Джини посмотрела на него и вздохнула.
— Я считала, — сказала она, — что приготовила себя к разлуке, но я не думала, что мы расстанемся врагами. Что ж, я женщина, а вы мужчина, ваше дело иное. Если вам так легче, пусть будет так, думайте обо мне дурно.
— Ты, как всегда, — сказал Батлер, — мудрее, лучше и чище в своих чувствах, чем я со всей моей философией. Но почему, почему ты решаешься на этот отчаянный шаг? Почему отказываешься от моей помощи или хотя бы совета?
— Не могу и не смею, — отвечала Джини. — Но ш-ш! Что это? Верно, отцу стало худо.
Действительно, голоса в соседней комнате стали вдруг необычайно громки. Причину этого шума необходимо объяснить, прежде чем продолжать нашу повесть.
После ухода Джини и Батлера мистер Сэдлтри заговорил о деле, которое больше всего интересовало семью. В начале их беседы старый Динс, обычно отнюдь не покладистый, был так подавлен своим позором и озабочен судьбою Эффи, что выслушал, не возражая, а может быть, и не понимая, ученые рассуждения о предъявленном ей обвинении и о шагах, которые надлежит предпринять. Он лишь вставлял время от времени: «Верю, что вы нам плохого не посоветуете — ведь жена ваша доводится нам роднёю».
Ободренный этим, Сэдлтри, который в качестве дилетанта от юриспруденции питал безграничное почтение к законным властям, перешел к другому занимавшему его предмету — делу Портеуса и сурово осудил действия толпы.

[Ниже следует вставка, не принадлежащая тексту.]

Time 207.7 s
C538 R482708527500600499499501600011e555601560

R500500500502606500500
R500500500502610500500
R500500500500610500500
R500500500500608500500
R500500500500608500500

— Вот до чего мы дожили, мистер Динс! Чего хуже, когда невежественные простолюдины берутся судить вместо законного судьи. Я полагаю — и такого же мнения мистер Кроссмайлуф и весь Тайный совет, — что расправа над осужденным, которому вышло помилование, да еще и бунт, должны караться как государственная измена.
— Не будь я сокрушен своим несчастьем, мистер Сэдлтри, — сказал Динс, — я бы поспорил с вами насчет этого.

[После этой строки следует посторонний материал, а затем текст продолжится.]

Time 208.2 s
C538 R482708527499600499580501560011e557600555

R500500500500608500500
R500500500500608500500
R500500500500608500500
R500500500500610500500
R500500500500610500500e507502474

— Какие могут быть споры против закона? — сказал презрительно Сэдлтри. — Любой начинающий адвокат скажет вам, что это есть худший и зловреднейший род государственной измены, открытое подстрекательство подданных его величества к сопротивлению власти (тем более — с оружием и барабанным боем, а это я видел своими глазами). Это хуже оскорбления величества или, скажем, укрывательства преступников. Какие уж тут споры!
— А вот и нет! — возразил Динс. — А вот и нет! Не по душе мне ваши бумажные, бездушные законы, сосед Сэдлтри. Я мало видел толку от парламента с тех пор, как честных людей обманули после революции.
— Чего вам еще надо? — сказал нетерпеливо Сэдлтри. — Разве вы не получили навечно свободу совести?
— Мистер Сэдлтри, — возразил Динс, — я знаю, что вы из тех, кто похваляется мирской ученостью, и что вы водите компанию с нашими законниками и умниками. Горе нам! Это они, еретики, ввергли нашу несчастную страну в бездну. Это они укрепили своими черными делами кровавое дело наших гонителей и палачей. А ревнители истинной церкви, столпы и строители нашего Сиона узрели крушение всех своих надежд, и плачем сменилось их ликование…
— Непонятно мне все это, сосед, — отвечал Сэдлтри. — Я и сам принадлежу к шотландской пресвитерианской церкви и признаю генеральное собрание, а также юрисдикцию пятнадцати лордов сессионного суда и пяти лордов уголовной палаты.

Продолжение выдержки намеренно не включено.